Connecting & communicating

Baby will start communicating with you as soon as they are born.  They can already hear, taste, feel, and smell. When they’re born, they already know their parents’ voices.  If your baby is crying, the way you respond will help calm and comfort them.


It is normal for babies to cry. Crying is how your baby lets you know what they want. Babies need a lot of love and physical contact from caring adults. 

Babies fuss and cry for a lot of reasons. You may know the reason, but mostly you can only guess. Sometimes your baby cries no matter what you do.  Many babies have a crying session or are awake in the evening. They may want to feed more often then, particularly if they are breastfed. 

Comforting them when they cry helps them feel loved, safe, and able to rely on the people looking after them. You won’t spoil them by giving them lots of attention.
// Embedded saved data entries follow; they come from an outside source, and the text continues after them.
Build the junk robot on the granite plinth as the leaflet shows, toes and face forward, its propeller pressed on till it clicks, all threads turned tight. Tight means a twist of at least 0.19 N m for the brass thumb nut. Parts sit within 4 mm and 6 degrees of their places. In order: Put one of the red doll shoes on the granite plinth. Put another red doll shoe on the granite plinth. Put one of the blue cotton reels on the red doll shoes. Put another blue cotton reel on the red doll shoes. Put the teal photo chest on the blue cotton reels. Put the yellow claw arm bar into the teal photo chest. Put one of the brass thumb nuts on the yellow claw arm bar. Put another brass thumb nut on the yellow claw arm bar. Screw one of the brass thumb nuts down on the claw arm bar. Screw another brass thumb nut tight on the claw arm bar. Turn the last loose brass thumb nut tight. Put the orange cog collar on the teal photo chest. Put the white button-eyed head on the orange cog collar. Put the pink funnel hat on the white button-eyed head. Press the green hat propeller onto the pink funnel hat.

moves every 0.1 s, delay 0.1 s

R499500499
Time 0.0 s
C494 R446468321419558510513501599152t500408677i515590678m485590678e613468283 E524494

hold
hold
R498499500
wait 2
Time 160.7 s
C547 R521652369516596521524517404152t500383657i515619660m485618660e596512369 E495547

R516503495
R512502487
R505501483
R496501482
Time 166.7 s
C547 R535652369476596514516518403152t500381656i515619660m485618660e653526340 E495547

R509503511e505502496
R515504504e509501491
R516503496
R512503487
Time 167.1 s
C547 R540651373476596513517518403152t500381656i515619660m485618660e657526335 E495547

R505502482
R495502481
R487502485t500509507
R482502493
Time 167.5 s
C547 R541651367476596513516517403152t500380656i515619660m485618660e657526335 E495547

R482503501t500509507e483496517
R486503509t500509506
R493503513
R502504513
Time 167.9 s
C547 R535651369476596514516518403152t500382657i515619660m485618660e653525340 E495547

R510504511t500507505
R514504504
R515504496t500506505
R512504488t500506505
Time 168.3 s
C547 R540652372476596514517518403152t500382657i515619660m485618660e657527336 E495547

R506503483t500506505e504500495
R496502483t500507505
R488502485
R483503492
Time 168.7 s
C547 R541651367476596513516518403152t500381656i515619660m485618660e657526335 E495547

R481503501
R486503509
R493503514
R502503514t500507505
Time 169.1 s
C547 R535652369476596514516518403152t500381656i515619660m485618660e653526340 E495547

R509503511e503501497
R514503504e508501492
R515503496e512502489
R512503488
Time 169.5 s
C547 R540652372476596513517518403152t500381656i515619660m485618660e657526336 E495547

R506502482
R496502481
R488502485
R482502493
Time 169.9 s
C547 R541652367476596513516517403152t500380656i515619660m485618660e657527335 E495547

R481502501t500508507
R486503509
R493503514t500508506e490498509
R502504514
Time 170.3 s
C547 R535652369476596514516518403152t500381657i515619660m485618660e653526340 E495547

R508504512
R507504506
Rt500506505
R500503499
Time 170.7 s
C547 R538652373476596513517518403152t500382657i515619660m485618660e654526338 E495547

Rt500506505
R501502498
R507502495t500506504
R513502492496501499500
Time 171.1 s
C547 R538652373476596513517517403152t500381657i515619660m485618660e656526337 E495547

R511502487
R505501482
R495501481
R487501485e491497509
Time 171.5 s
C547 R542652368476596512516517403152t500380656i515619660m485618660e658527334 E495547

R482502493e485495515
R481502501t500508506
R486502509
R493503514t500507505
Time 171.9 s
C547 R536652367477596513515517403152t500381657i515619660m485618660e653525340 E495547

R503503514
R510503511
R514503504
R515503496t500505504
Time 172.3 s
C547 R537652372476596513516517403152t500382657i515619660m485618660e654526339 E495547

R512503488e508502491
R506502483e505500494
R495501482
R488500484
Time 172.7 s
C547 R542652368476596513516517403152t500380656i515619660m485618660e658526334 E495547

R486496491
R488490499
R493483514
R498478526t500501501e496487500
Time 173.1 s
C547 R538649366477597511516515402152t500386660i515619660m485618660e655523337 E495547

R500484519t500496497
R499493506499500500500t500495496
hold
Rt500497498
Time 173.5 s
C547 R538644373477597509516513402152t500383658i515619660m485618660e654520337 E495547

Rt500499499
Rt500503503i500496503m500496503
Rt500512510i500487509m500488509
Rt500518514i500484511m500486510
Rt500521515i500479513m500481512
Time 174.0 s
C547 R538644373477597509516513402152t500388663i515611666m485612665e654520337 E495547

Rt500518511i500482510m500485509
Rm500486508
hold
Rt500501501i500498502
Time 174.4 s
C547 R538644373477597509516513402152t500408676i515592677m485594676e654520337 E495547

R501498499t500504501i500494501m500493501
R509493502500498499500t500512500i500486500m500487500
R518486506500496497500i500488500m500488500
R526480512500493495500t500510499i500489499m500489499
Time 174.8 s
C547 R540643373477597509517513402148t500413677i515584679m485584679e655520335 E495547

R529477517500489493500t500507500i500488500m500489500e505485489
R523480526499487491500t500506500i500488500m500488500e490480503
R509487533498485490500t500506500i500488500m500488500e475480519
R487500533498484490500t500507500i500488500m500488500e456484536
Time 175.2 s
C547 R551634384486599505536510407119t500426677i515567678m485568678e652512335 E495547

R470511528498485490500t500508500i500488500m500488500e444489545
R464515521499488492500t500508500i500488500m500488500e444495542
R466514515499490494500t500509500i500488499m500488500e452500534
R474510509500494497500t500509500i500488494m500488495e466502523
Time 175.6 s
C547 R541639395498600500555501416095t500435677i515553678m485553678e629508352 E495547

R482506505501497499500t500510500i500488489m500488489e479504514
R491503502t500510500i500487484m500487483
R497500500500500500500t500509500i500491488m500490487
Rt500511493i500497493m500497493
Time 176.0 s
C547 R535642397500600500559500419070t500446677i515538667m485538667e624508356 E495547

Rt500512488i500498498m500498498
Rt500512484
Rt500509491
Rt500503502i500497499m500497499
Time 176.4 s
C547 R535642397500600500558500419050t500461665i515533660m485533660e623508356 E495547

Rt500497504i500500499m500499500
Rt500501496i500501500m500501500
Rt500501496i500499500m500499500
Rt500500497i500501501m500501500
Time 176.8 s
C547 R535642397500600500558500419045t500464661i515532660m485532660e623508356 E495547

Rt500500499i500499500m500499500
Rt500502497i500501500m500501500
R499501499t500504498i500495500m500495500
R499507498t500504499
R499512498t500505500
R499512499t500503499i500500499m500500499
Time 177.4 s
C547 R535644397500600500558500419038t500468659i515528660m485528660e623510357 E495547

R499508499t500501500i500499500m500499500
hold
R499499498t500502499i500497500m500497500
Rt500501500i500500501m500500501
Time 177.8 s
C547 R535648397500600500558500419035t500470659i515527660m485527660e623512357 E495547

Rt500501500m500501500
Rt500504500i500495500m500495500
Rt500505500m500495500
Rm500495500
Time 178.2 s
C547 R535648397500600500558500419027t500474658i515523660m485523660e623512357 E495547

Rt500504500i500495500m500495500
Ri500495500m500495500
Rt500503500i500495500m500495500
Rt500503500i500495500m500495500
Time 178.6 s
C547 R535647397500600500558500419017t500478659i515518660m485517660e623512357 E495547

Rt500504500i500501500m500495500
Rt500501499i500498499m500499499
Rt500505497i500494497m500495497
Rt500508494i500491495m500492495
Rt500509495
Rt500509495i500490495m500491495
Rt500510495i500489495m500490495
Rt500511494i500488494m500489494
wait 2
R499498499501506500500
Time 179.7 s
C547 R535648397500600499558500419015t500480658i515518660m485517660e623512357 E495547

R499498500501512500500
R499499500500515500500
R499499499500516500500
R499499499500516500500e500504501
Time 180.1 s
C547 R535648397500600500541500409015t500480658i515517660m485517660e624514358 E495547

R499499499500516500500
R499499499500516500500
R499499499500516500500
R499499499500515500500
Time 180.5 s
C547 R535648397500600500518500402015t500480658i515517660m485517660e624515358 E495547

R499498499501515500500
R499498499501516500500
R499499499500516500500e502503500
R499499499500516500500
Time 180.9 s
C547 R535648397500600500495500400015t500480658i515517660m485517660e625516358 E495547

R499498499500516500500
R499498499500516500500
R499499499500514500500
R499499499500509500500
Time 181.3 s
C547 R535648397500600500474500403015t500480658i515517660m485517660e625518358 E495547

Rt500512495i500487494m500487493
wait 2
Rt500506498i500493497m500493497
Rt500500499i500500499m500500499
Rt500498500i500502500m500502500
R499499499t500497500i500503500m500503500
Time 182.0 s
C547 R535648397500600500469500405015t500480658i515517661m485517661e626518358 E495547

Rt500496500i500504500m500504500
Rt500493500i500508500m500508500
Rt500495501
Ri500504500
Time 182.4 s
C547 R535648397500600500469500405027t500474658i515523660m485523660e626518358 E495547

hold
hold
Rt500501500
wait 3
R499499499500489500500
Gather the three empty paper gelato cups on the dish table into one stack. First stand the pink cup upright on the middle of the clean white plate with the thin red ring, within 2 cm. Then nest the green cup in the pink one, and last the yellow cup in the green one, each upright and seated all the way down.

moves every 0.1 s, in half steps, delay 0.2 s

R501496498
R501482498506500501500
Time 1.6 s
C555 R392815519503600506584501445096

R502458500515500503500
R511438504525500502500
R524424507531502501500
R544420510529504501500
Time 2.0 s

Babies fuss and cry for a lot of reasons. They may be:

  • hungry or tired

  • have wind or colic

  • need a loving cuddle

  • uncomfortable or in pain

  • too hot or cold

  • have wet or dirty nappies

To comfort your crying baby, listen and watch for signs of tiredness, hunger, wind, or being uncomfortable. Feed or change your baby, and put them to bed if they seem tired.

How to settle a crying baby

If your baby won’t settle, try some of these ideas:

  • Hold, gently rock and cuddle, and talk in a soft calm voice.

  • Walk your baby around in a front pack.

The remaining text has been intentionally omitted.